From 49aaaf80212913c445eaa696b8c537d401247508 Mon Sep 17 00:00:00 2001
From: Fangjun Kuang <csukuangfj@gmail.com>
Date: Thu, 28 Jul 2022 15:52:51 +0800
Subject: [PATCH] Minor fixes.

---
 .../pruned_transducer_stateless2/conformer.py | 85 ++++++++++---------
 .../pruned_transducer_stateless2/joiner.py    |  7 +-
 .../pruned_transducer_stateless2/scaling.py   |  3 +-
 .../pruned_transducer_stateless3/export.py    | 11 +++
 .../onnx_check.py                             |  4 +-
 5 files changed, 64 insertions(+), 46 deletions(-)

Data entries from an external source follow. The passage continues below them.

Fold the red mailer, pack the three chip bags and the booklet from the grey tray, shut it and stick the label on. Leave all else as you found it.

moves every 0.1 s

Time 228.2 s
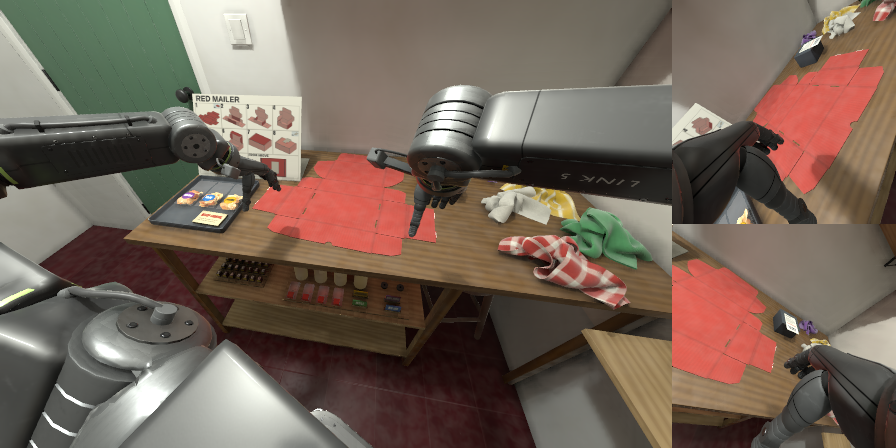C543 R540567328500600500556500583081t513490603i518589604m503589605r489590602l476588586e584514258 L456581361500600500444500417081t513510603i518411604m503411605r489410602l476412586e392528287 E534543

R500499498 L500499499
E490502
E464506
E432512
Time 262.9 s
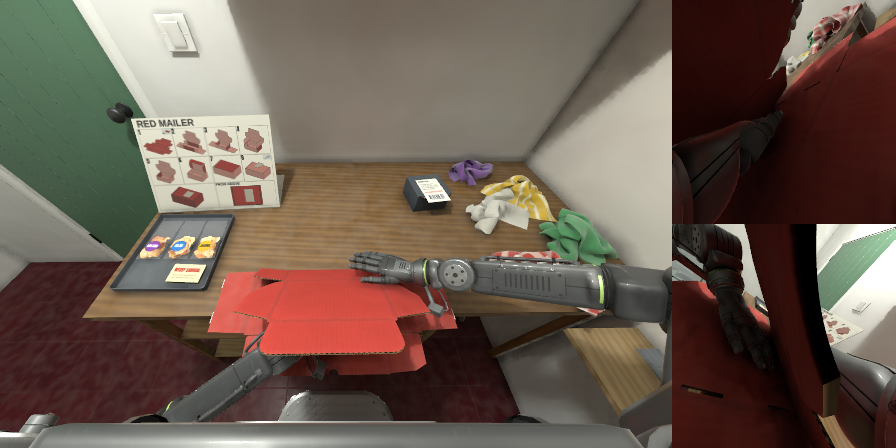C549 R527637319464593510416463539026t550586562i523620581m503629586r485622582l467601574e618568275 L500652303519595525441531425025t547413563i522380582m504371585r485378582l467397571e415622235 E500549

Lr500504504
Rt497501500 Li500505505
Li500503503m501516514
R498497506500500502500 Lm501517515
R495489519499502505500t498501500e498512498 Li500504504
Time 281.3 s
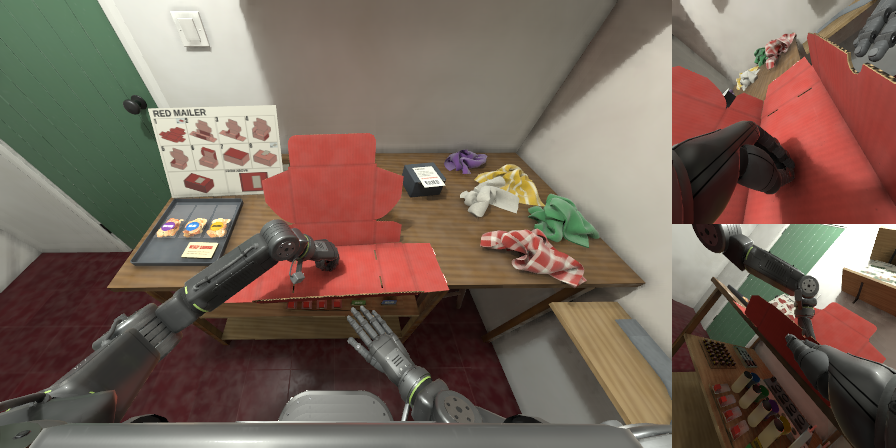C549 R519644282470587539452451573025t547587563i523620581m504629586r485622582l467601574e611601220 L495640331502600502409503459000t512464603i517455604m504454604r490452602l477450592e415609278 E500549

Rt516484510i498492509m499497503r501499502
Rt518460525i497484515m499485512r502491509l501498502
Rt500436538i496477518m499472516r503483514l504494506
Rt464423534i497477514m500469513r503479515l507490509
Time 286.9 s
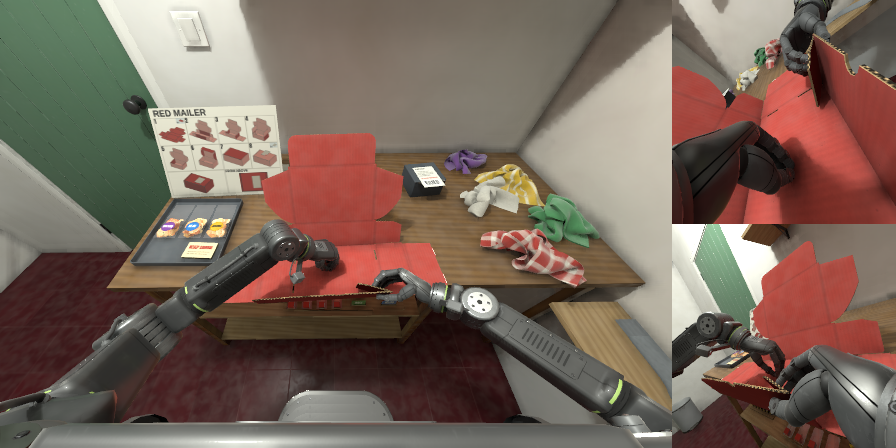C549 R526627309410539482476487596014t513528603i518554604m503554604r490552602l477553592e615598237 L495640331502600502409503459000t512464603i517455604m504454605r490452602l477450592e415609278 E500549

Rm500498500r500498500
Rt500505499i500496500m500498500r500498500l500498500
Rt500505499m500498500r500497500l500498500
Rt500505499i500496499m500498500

diff --git a/egs/librispeech/ASR/pruned_transducer_stateless2/conformer.py b/egs/librispeech/ASR/pruned_transducer_stateless2/conformer.py
index 52c227cf8..00549c086 100644
--- a/egs/librispeech/ASR/pruned_transducer_stateless2/conformer.py
+++ b/egs/librispeech/ASR/pruned_transducer_stateless2/conformer.py
@@ -155,7 +155,8 @@ class Conformer(EncoderInterface):
         # Note: rounding_mode in torch.div() is available only in torch >= 1.8.0
         lengths = (((x_lens - 1) >> 1) - 1) >> 1
 
-        assert x.size(0) == lengths.max().item()
+        if not torch.jit.is_tracing():
+            assert x.size(0) == lengths.max().item()
 
         src_key_padding_mask = make_pad_mask(lengths)
 
@@ -787,6 +788,14 @@ class RelPositionalEncoding(torch.nn.Module):
     ) -> None:
         """Construct an PositionalEncoding object."""

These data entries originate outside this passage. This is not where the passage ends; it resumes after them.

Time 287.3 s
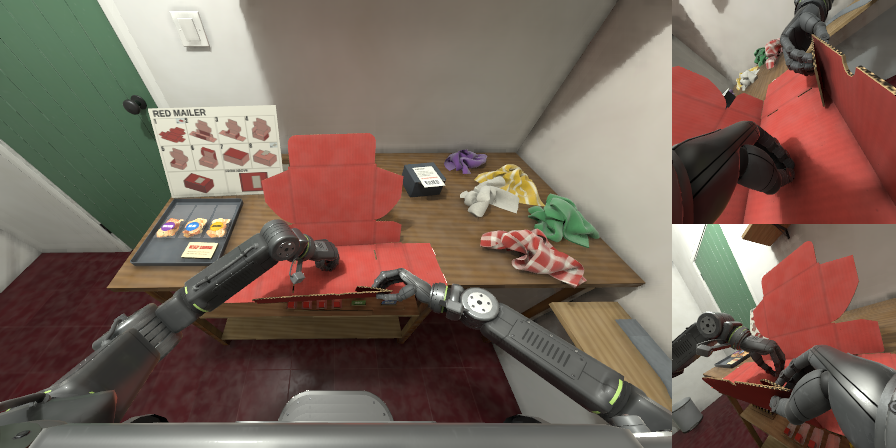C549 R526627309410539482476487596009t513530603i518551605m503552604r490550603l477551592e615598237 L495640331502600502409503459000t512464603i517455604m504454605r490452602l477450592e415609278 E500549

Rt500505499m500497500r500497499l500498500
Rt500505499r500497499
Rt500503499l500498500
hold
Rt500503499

         super(RelPositionalEncoding, self).__init__()
+        if torch.jit.is_tracing():
+            # 10k frames correspond to ~100k ms, e.g., 100 seconds, i.e.,
+            # It assumes that the maximum input won't have more than
+            # 10k frames.
+            #
+            # TODO(fangjun): Use torch.jit.script() for this module
+            max_len = 10000
+
         self.d_model = d_model
         self.dropout = torch.nn.Dropout(p=dropout_rate)
         self.pe = None
@@ -1006,34 +1015,20 @@ class RelPositionMultiheadAttention(nn.Module):
         (batch_size, num_heads, time1, n) = x.shape
 
         time2 = time1 + left_context
-        assert (
-            n == left_context + 2 * time1 - 1
-        ), f"{n} == {left_context} + 2 * {time1} - 1"

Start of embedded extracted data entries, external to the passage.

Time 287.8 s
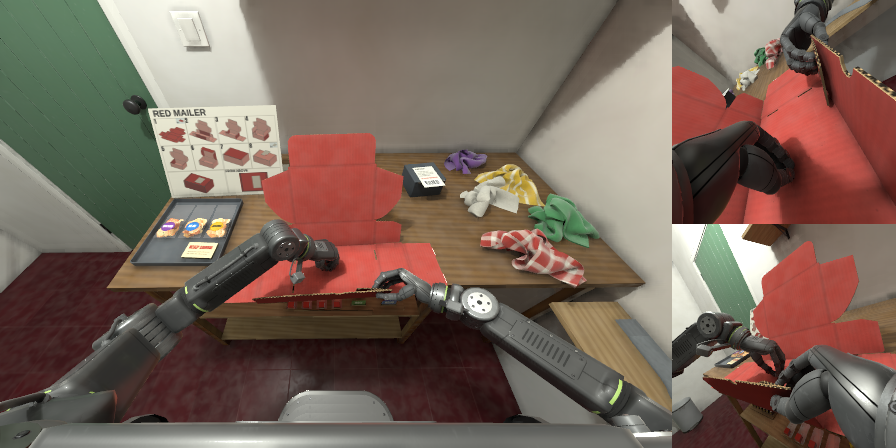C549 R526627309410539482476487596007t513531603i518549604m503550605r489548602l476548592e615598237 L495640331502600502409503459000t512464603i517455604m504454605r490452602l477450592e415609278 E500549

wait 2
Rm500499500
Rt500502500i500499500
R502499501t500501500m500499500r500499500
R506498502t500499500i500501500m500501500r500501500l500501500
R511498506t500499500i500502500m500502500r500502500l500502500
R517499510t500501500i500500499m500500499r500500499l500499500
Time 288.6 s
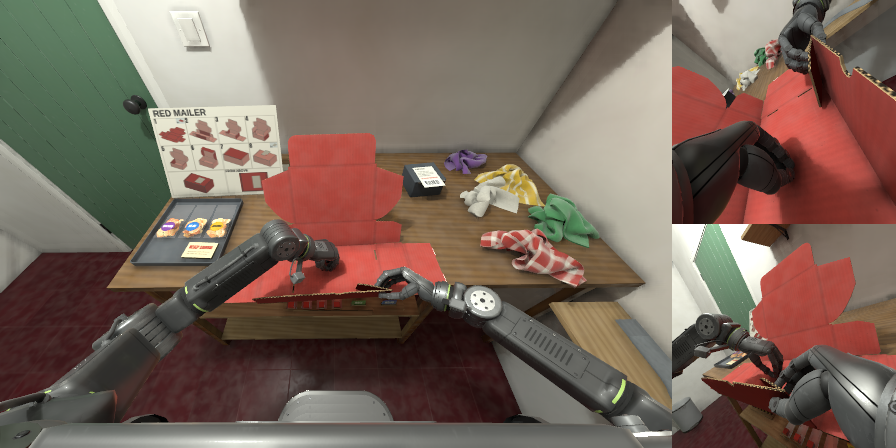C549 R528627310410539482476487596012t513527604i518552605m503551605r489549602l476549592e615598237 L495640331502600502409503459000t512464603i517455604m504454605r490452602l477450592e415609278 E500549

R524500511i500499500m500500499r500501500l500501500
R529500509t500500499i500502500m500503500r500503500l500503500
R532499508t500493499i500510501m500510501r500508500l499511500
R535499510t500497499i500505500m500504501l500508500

+        if not torch.jit.is_tracing():
+            assert (
+                n == left_context + 2 * time1 - 1
+            ), f"{n} == {left_context} + 2 * {time1} - 1"
 
-        if torch.jit.is_scripting() or torch.jit.is_tracing():
-            x = x.contiguous()
-            b = x.size(0)
-            h = x.size(1)
-            t = x.size(2)
-            c = x.size(3)
+        if torch.jit.is_tracing():
+            rows = torch.arange(start=time1 - 1, end=-1, step=-1)
+            cols = torch.arange(time1)
+            rows = rows.repeat(batch_size * num_heads).unsqueeze(-1)
+            indexes = rows + cols
 
-            bh = b * h
-
-            if False:
-                rows = torch.arange(start=t - 1, end=-1, step=-1).unsqueeze(-1)
-                cols = torch.arange(t)
-                indexes = rows + cols
-                # onnx does not support torch.tile
-                indexes = torch.tile(indexes, (bh, 1))
-            else:
-                rows = torch.arange(start=t - 1, end=-1, step=-1)
-                cols = torch.arange(t)
-                rows = torch.cat([rows] * bh).unsqueeze(-1)
-                indexes = rows + cols
-
-            x = x.reshape(-1, c)
+            x = x.reshape(-1, n)
             x = torch.gather(x, dim=1, index=indexes)
-            x = x.reshape(b, h, t, t)
+            x = x.reshape(batch_size, num_heads, time1, time1)
             return x
         else:
             # Note: TorchScript requires explicit arg for stride()
@@ -1116,13 +1111,15 @@ class RelPositionMultiheadAttention(nn.Module):
         """
 
         tgt_len, bsz, embed_dim = query.size()
-        assert embed_dim == embed_dim_to_check
-        assert key.size(0) == value.size(0) and key.size(1) == value.size(1)
+        if not torch.jit.is_tracing():
+            assert embed_dim == embed_dim_to_check
+            assert key.size(0) == value.size(0) and key.size(1) == value.size(1)
 
         head_dim = embed_dim // num_heads
-        assert (
-            head_dim * num_heads == embed_dim
-        ), "embed_dim must be divisible by num_heads"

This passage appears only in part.